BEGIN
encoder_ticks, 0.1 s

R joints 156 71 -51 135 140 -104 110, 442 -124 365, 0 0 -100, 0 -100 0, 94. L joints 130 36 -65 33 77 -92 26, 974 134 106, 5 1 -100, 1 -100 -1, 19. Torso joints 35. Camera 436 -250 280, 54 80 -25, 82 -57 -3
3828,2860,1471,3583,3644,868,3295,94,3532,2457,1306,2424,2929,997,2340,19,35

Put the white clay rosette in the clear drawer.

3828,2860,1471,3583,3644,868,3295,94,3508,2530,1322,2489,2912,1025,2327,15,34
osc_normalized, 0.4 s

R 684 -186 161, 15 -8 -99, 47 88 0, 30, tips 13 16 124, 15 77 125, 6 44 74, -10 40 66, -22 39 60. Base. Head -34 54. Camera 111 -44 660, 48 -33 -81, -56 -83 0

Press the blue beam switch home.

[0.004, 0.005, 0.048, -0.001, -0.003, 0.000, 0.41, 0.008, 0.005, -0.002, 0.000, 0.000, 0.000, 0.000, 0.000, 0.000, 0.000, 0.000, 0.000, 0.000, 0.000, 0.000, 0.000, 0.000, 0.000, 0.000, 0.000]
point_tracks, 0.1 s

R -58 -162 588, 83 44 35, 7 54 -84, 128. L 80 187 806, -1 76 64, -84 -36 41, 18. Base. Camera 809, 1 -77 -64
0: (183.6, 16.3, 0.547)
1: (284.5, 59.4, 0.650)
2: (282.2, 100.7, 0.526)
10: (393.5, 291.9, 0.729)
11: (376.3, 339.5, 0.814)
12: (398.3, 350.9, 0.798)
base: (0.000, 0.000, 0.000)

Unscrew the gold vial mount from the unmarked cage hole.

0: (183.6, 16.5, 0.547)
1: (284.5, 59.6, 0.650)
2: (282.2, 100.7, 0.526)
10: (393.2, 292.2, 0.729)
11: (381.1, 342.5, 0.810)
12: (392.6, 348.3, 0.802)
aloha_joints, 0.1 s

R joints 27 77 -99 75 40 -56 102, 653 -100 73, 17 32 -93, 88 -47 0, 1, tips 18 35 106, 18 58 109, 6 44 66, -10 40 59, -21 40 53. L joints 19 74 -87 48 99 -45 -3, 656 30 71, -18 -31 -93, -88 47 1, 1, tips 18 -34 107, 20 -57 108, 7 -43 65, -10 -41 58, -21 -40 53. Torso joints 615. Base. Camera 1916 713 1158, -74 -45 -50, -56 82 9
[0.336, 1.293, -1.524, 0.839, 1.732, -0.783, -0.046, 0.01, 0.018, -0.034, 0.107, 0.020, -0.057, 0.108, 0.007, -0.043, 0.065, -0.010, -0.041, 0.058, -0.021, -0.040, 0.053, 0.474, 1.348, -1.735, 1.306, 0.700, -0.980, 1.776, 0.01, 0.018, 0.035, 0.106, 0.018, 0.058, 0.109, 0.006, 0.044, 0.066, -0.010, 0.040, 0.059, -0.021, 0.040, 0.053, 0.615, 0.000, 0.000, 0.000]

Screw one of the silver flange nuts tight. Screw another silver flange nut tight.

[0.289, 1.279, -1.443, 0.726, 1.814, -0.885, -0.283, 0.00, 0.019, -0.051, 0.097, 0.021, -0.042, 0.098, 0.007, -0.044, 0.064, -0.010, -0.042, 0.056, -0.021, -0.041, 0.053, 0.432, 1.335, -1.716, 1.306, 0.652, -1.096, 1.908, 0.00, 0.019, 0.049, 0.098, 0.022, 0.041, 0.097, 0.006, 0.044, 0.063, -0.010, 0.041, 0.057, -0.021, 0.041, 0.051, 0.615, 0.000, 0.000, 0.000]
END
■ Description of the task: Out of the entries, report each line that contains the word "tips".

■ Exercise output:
R 684 -186 161, 15 -8 -99, 47 88 0, 30, tips 13 16 124, 15 77 125, 6 44 74, -10 40 66, -22 39 60. Base. Head -34 54. Camera 111 -44 660, 48 -33 -81, -56 -83 0
R joints 27 77 -99 75 40 -56 102, 653 -100 73, 17 32 -93, 88 -47 0, 1, tips 18 35 106, 18 58 109, 6 44 66, -10 40 59, -21 40 53. L joints 19 74 -87 48 99 -45 -3, 656 30 71, -18 -31 -93, -88 47 1, 1, tips 18 -34 107, 20 -57 108, 7 -43 65, -10 -41 58, -21 -40 53. Torso joints 615. Base. Camera 1916 713 1158, -74 -45 -50, -56 82 9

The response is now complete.